Giter Club home page Giter Club logo

lcc-server's Introduction

Build Status

LCC-Server is a Python framework to serve collections of light curves. The code here forms the basis for the HAT data server. See the installation notes below for how to install and configure the server.

Features

LCC-Server includes the following functionality:

  • collection of light curves from various projects into a single output format (text CSV files)
  • HTTP API and an interactive frontend for searching over multiple light curve collections by:
    • spatial cone search near specified coordinates
    • full-text search on object names, descriptions, tags, name resolution using SIMBAD's SESAME resolver for individual objects, and for open clusters, nebulae, etc.
    • queries based on applying filters to database columns of object properties, e.g. object names, magnitudes, colors, proper motions, variability and object type tags, variability indices, etc.
    • cross-matching to uploaded object lists with object IDs and coordinates
  • HTTP API for generating datasets from search results asychronously and interactive frontend for browsing these, caching results from searches, and generating output zip bundles containing search results and all matching light curves
  • HTTP API and interactive frontend for detailed information per object, including light curve plots, external catalog info, and period-finding results plus phased LCs if available
  • Access controls for all generated datasets, and support for user sign-ins and sign-ups

Installation

NOTE: Python >= 3.6 is required. Use of a virtualenv is recommended; something like this will work well:

$ python3 -m venv lcc
$ source lcc/bin/activate

This package is available on PyPI. Install it with the virtualenv activated:

$ pip install numpy  # to set up Fortran bindings for dependencies
$ pip install lccserver  # add --pre to install unstable versions

To install the latest version from Github:

$ git clone https://github.com/waqasbhatti/lcc-server
$ cd lcc-server
$ pip install -e .

If you're on Linux or MacOS, you can install the uvloop package to optionally speed up some of the eventloop bits:

$ pip install uvloop

SQLite requirement

The LCC-Server relies on the fact that the system SQLite library is new enough to contain the fts5 full-text search module. For some older Enterprise Linux systems, this isn't the case. To get the LCC-Server and its tests running on these systems, you'll have to install a newer version of the SQLite amalgamation. I recommend downloading the tarball with autoconf so it's easy to install; e.g. for SQLite 3.27.2, use this file: sqlite-autoconf-3270200.tar.gz.
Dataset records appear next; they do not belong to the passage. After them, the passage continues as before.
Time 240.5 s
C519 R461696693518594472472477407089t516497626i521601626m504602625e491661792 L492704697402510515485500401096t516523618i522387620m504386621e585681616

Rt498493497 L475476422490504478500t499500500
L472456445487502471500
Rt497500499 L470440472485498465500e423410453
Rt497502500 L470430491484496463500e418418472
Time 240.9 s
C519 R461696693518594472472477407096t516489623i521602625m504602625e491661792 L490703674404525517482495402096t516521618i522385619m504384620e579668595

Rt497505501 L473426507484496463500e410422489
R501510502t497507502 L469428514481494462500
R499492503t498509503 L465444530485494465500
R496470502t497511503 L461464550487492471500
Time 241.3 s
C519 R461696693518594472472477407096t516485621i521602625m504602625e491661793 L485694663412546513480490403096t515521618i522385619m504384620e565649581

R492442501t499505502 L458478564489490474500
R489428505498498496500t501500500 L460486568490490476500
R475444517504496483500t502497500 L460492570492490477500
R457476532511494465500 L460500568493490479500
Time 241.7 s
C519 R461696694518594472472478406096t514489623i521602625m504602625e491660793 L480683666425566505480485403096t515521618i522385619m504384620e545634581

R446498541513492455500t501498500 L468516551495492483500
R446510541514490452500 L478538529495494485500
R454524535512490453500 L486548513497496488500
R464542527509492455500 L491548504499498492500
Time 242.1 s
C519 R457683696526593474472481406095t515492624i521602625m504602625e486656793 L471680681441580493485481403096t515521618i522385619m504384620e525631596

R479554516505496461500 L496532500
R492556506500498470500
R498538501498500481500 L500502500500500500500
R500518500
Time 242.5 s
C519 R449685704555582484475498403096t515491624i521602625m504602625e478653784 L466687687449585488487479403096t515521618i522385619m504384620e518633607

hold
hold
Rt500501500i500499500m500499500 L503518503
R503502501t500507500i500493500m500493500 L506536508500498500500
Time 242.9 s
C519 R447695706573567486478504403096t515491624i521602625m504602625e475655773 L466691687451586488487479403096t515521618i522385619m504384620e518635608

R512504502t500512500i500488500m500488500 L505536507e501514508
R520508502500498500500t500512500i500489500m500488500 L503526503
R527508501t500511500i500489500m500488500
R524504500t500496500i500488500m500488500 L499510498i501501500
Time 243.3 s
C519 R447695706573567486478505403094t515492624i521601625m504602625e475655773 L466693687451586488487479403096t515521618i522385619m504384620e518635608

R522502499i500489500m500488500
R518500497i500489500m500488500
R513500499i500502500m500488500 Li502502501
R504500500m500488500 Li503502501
To install at the default location /usr/local/lib:

$ tar xvf sqlite-autoconf-3270200.tar.gz
$ ./configure
$ make
$ sudo make install

Then, override the default location that Python uses for its SQLite library using LD_LIBRARY_PATH:

$ export LD_LIBRARY_PATH='/usr/local/lib'

# create a virtualenv using Python 3
# here I've installed Python 3.7 to /opt/python37
$ /opt/python37/bin/python3 -m venv env

# activate the virtualenv, launch Python, and check if we've got a newer SQLite
$ source env/bin/activate
(env) $ python3
Python 3.7.0 (default, Jun 28 2018, 15:17:26)
[GCC 4.8.5 20150623 (Red Hat 4.8.5-28)] on linux
Type "help", "copyright", "credits" or "license" for more information.
>>> import sqlite3
>>> sqlite3.sqlite_version
'3.27.2'

You can then run the LCC-Server using this virtualenv. You can use an Environment directive in the systemd service files to add in the LD_LIBRARY_PATH override before launching the server.

Using the server

Some post-installation setup is required to begin serving light curves. In particular, you will need to set up a base directory where LCC-Server can work from and various sub-directories.

To make this process easier, there's an interactive CLI available when you install LCC-Server. This will be in your $PATH as lcc-server.

A Jupyter notebook walkthough using this CLI to stand up an LCC-Server instance, with example light curves, can be found in the astrobase-notebooks repo: lcc-server-setup.ipynb (Jupyter nbviewer).

Documentation

Server docs are automatically generated from the server-docs directory in the git repository. Sphinx-based documentation for the Python modules is on the TODO list and will be linked here when done.

Changelog

Please see: https://github.com/waqasbhatti/lcc-server/blob/master/CHANGELOG.md for a list of changes applicable to tagged release versions.

Screenshots

The search interface

LCC server search interface

Datasets from search results

LCC server results display

Per-object information

LCC server object info

License

LCC-Server is provided under the MIT License. See the LICENSE file for the full text.

lcc-server's People

Contributors

dependabot[bot] avatar waqasbhatti avatar

Stargazers

 avatar  avatar  avatar

Watchers

 avatar  avatar

lcc-server's Issues

make the table div in the dataset view height = window.height

this is so we always have the horizontal scroll bar at the bottom of the window. should also add an event listener on the window.resize event so we can always keep the table's height = window.height

also need to figure out the lingering table width issue. look up how I solved this for LC server v1.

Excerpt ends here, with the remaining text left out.